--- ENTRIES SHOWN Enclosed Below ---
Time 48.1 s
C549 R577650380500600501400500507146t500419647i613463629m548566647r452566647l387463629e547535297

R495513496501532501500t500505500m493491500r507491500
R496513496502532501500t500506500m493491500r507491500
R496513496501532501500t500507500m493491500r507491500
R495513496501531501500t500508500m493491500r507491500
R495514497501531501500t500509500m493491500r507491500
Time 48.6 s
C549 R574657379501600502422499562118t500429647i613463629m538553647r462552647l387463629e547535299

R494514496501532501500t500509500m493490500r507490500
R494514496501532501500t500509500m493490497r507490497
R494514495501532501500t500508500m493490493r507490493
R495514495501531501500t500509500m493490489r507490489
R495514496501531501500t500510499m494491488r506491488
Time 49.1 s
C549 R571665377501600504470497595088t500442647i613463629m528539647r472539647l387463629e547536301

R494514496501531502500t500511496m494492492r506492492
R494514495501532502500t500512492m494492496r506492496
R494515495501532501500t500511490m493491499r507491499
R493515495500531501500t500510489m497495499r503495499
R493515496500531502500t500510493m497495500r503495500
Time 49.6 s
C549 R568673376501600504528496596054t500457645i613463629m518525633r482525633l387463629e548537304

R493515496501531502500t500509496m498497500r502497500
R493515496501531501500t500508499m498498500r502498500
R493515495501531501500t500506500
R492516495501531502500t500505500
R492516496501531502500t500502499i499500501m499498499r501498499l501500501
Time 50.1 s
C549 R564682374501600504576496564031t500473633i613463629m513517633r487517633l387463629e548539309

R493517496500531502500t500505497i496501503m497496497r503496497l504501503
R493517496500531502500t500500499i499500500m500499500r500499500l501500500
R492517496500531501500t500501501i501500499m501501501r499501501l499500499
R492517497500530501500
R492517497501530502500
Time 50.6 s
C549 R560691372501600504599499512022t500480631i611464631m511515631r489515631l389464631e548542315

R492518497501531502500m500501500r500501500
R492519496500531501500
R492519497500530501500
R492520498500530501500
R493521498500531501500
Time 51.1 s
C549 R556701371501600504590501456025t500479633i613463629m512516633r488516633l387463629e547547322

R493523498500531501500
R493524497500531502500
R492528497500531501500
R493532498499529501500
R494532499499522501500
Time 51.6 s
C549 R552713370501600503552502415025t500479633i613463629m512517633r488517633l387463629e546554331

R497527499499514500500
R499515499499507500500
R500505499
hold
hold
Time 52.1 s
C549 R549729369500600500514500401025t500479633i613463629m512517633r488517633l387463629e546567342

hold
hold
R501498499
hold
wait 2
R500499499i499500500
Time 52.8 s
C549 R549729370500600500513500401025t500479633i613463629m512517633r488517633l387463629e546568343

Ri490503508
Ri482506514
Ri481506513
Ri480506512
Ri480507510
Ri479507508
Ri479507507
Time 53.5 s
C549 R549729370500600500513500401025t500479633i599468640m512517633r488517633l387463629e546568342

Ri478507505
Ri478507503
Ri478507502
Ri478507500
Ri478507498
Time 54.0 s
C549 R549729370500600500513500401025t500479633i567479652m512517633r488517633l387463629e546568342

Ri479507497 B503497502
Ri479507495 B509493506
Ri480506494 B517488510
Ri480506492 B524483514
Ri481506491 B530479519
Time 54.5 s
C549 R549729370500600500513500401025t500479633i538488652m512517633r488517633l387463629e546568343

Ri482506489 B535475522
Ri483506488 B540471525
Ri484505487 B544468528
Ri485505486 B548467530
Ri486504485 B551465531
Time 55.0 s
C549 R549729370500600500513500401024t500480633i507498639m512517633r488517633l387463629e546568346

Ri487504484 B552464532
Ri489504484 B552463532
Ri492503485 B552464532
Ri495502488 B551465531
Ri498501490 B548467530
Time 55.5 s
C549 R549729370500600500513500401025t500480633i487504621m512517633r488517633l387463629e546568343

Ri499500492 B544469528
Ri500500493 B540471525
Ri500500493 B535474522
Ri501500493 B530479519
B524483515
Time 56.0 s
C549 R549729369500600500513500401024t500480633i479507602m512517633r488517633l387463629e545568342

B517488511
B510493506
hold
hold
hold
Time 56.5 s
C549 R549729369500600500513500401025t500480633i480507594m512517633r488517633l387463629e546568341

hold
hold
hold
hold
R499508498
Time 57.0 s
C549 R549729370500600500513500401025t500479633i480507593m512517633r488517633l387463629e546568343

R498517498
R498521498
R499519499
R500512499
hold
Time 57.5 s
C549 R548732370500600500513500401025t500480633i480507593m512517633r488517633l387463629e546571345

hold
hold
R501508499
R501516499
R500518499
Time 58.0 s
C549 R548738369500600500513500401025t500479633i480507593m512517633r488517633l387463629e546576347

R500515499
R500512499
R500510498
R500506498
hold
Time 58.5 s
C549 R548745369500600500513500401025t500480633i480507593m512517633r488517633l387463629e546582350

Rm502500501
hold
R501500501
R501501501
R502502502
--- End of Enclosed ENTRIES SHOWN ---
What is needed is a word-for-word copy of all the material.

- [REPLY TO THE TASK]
Time 48.1 s
C549 R577650380500600501400500507146t500419647i613463629m548566647r452566647l387463629e547535297

R495513496501532501500t500505500m493491500r507491500
R496513496502532501500t500506500m493491500r507491500
R496513496501532501500t500507500m493491500r507491500
R495513496501531501500t500508500m493491500r507491500
R495514497501531501500t500509500m493491500r507491500
Time 48.6 s
C549 R574657379501600502422499562118t500429647i613463629m538553647r462552647l387463629e547535299

R494514496501532501500t500509500m493490500r507490500
R494514496501532501500t500509500m493490497r507490497
R494514495501532501500t500508500m493490493r507490493
R495514495501531501500t500509500m493490489r507490489
R495514496501531501500t500510499m494491488r506491488
Time 49.1 s
C549 R571665377501600504470497595088t500442647i613463629m528539647r472539647l387463629e547536301

R494514496501531502500t500511496m494492492r506492492
R494514495501532502500t500512492m494492496r506492496
R494515495501532501500t500511490m493491499r507491499
R493515495500531501500t500510489m497495499r503495499
R493515496500531502500t500510493m497495500r503495500
Time 49.6 s
C549 R568673376501600504528496596054t500457645i613463629m518525633r482525633l387463629e548537304

R493515496501531502500t500509496m498497500r502497500
R493515496501531501500t500508499m498498500r502498500
R493515495501531501500t500506500
R492516495501531502500t500505500
R492516496501531502500t500502499i499500501m499498499r501498499l501500501
Time 50.1 s
C549 R564682374501600504576496564031t500473633i613463629m513517633r487517633l387463629e548539309

R493517496500531502500t500505497i496501503m497496497r503496497l504501503
R493517496500531502500t500500499i499500500m500499500r500499500l501500500
R492517496500531501500t500501501i501500499m501501501r499501501l499500499
R492517497500530501500
R492517497501530502500
Time 50.6 s
C549 R560691372501600504599499512022t500480631i611464631m511515631r489515631l389464631e548542315

R492518497501531502500m500501500r500501500
R492519496500531501500
R492519497500530501500
R492520498500530501500
R493521498500531501500
Time 51.1 s
C549 R556701371501600504590501456025t500479633i613463629m512516633r488516633l387463629e547547322

R493523498500531501500
R493524497500531502500
R492528497500531501500
R493532498499529501500
R494532499499522501500
Time 51.6 s
C549 R552713370501600503552502415025t500479633i613463629m512517633r488517633l387463629e546554331

R497527499499514500500
R499515499499507500500
R500505499
hold
hold
Time 52.1 s
C549 R549729369500600500514500401025t500479633i613463629m512517633r488517633l387463629e546567342

hold
hold
R501498499
hold
wait 2
R500499499i499500500
Time 52.8 s
C549 R549729370500600500513500401025t500479633i613463629m512517633r488517633l387463629e546568343

Ri490503508
Ri482506514
Ri481506513
Ri480506512
Ri480507510
Ri479507508
Ri479507507
Time 53.5 s
C549 R549729370500600500513500401025t500479633i599468640m512517633r488517633l387463629e546568342

Ri478507505
Ri478507503
Ri478507502
Ri478507500
Ri478507498
Time 54.0 s
C549 R549729370500600500513500401025t500479633i567479652m512517633r488517633l387463629e546568342

Ri479507497 B503497502
Ri479507495 B509493506
Ri480506494 B517488510
Ri480506492 B524483514
Ri481506491 B530479519
Time 54.5 s
C549 R549729370500600500513500401025t500479633i538488652m512517633r488517633l387463629e546568343

Ri482506489 B535475522
Ri483506488 B540471525
Ri484505487 B544468528
Ri485505486 B548467530
Ri486504485 B551465531
Time 55.0 s
C549 R549729370500600500513500401024t500480633i507498639m512517633r488517633l387463629e546568346

Ri487504484 B552464532
Ri489504484 B552463532
Ri492503485 B552464532
Ri495502488 B551465531
Ri498501490 B548467530
Time 55.5 s
C549 R549729370500600500513500401025t500480633i487504621m512517633r488517633l387463629e546568343

Ri499500492 B544469528
Ri500500493 B540471525
Ri500500493 B535474522
Ri501500493 B530479519
B524483515
Time 56.0 s
C549 R549729369500600500513500401024t500480633i479507602m512517633r488517633l387463629e545568342

B517488511
B510493506
hold
hold
hold
Time 56.5 s
C549 R549729369500600500513500401025t500480633i480507594m512517633r488517633l387463629e546568341

hold
hold
hold
hold
R499508498
Time 57.0 s
C549 R549729370500600500513500401025t500479633i480507593m512517633r488517633l387463629e546568343

R498517498
R498521498
R499519499
R500512499
hold
Time 57.5 s
C549 R548732370500600500513500401025t500480633i480507593m512517633r488517633l387463629e546571345

hold
hold
R501508499
R501516499
R500518499
Time 58.0 s
C549 R548738369500600500513500401025t500479633i480507593m512517633r488517633l387463629e546576347

R500515499
R500512499
R500510498
R500506498
hold
Time 58.5 s
C549 R548745369500600500513500401025t500480633i480507593m512517633r488517633l387463629e546582350

Rm502500501
hold
R501500501
R501501501
R502502502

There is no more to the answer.